My kid loves school, and he’s being let down again.

My 4-year-old son, Kj, loves school.

It’s good that he loves school so much, considering how important something like school is to his social development as an only child.

Kj only experienced one “year” of school, from September 2018 to June 2019, but it’s still a daily subject of conversation for him.

Unfortunately, he did not continue at the same preschool, because in the summer of 2019, our family unexpectedly had to move.  By the time we settled into a new town, all the preschools in the area were either full for the fall, or required completed potty-training, or both.  As a result, this hyperactive only-child went months without school, asking constantly when he would get to go to school again.

We struggled through months of not being able to take him to school while trying to potty train him.
It took forever.  (I guess it didn’t literally take forever, but it felt like it.)
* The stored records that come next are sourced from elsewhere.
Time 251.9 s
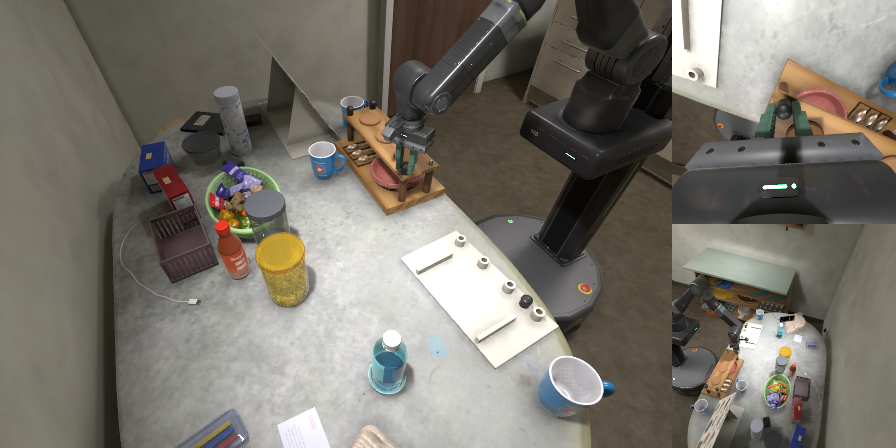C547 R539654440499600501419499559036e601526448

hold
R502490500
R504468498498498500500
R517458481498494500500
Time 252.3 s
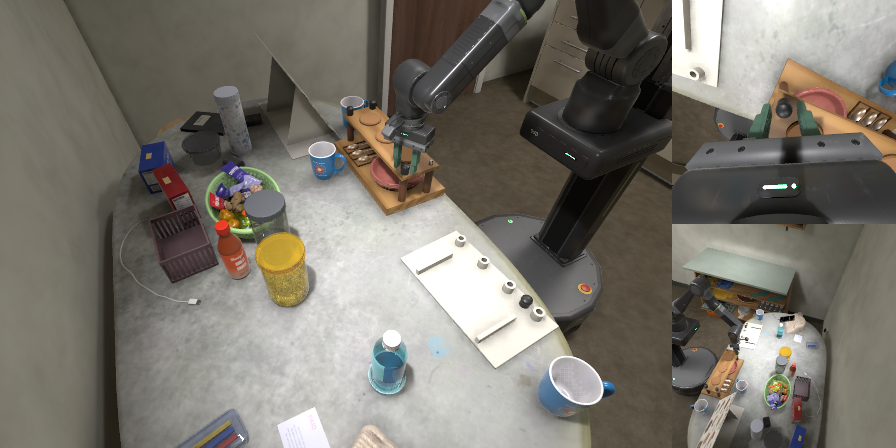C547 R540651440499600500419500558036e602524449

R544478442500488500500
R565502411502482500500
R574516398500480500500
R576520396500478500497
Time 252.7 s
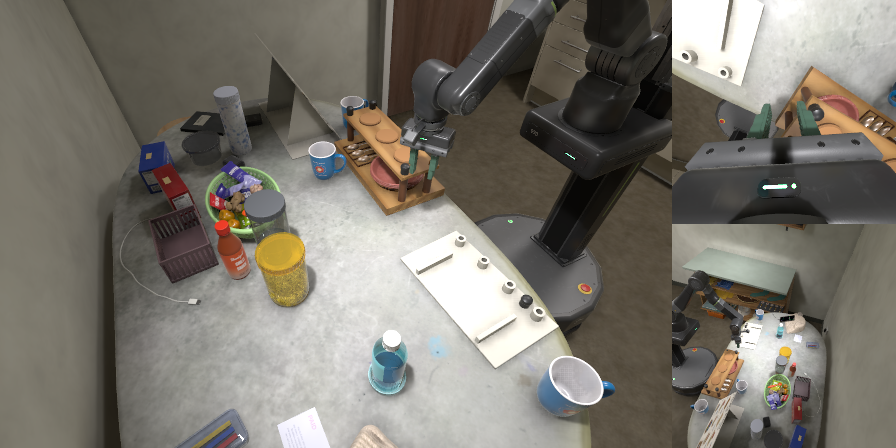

The process was long and hard, for all involved.

During that time that he was missing out on school, we supplemented the experience as much as we could.

We took trips to the library for story time.

We went to the book store for special occasions.

We attended group activities at church.

We went to the playground.

We went rock-climbing.

We went to the zoo.

At least once a week, there was some out-and-about experience for Kj, sometimes educational, usually in a crowded place.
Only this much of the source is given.